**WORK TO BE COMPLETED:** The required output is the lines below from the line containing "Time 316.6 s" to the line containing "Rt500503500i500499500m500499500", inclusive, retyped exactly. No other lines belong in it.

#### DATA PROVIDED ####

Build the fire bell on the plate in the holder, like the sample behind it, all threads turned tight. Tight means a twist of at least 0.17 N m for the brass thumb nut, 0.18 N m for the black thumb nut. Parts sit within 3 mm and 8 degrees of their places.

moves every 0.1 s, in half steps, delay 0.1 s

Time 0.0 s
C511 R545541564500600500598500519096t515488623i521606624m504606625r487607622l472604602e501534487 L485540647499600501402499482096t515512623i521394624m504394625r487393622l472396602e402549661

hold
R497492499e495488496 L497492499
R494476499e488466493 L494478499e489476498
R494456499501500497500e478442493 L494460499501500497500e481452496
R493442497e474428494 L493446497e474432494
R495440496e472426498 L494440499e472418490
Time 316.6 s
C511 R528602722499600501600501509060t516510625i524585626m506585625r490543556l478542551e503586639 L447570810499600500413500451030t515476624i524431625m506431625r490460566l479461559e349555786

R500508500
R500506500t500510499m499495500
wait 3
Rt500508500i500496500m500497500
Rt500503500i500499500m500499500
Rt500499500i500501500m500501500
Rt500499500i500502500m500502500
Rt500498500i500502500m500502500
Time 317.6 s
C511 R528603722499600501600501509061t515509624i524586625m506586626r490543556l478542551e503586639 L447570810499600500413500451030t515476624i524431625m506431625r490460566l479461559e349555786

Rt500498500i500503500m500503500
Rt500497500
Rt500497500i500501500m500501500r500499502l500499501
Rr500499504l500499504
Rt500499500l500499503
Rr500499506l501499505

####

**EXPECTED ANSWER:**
Time 316.6 s
C511 R528602722499600501600501509060t516510625i524585626m506585625r490543556l478542551e503586639 L447570810499600500413500451030t515476624i524431625m506431625r490460566l479461559e349555786

R500508500
R500506500t500510499m499495500
wait 3
Rt500508500i500496500m500497500
Rt500503500i500499500m500499500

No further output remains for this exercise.